Dostojewski wagte es, die Parabel des „Großen Inquisitors“ in die Lippen eines Anarchisten, eines atheistischen und negierenden Intellektuellen, Ivan Karamasow, in einem interessanten Gespräch mit seinem Bruder, dem gläubigen und frommen Mönch Aljoscha, zu legen. Nur er konnte durch seine Infragestellung die Täuschung der institutionellen Religion offenbaren, wie sie in den Augen Dostojewskis die Papstkirche war.

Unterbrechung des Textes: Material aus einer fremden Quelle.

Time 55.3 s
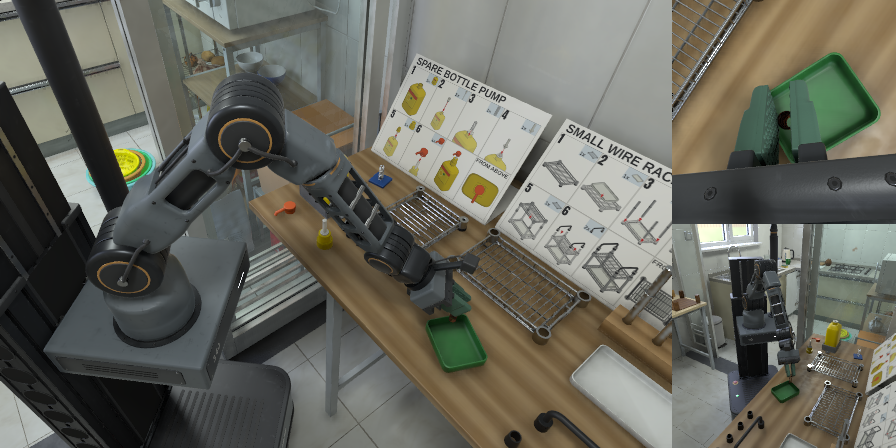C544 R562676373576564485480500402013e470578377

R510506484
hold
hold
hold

In diesem Mythos kommt die philosophische, psychologische, anthropologische und theologische Sichtweise Dostojewskis auf die Dinge der Welt und des Lebens zum Vorschein. Nach den Zeichen und Wundern, nach der Christologie der Macht, die Dostojewski bis zur Festnahme Christi durch den Großen Inquisitor einfügt, folgt die Beschreibung der Dämonologie der päpstlichen Macht, die sich so entfaltet, dass der juristische, dogmatische, soziale und moralische Hintergrund des römisch-katholischen Glaubens ausreichend erleuchtet wird.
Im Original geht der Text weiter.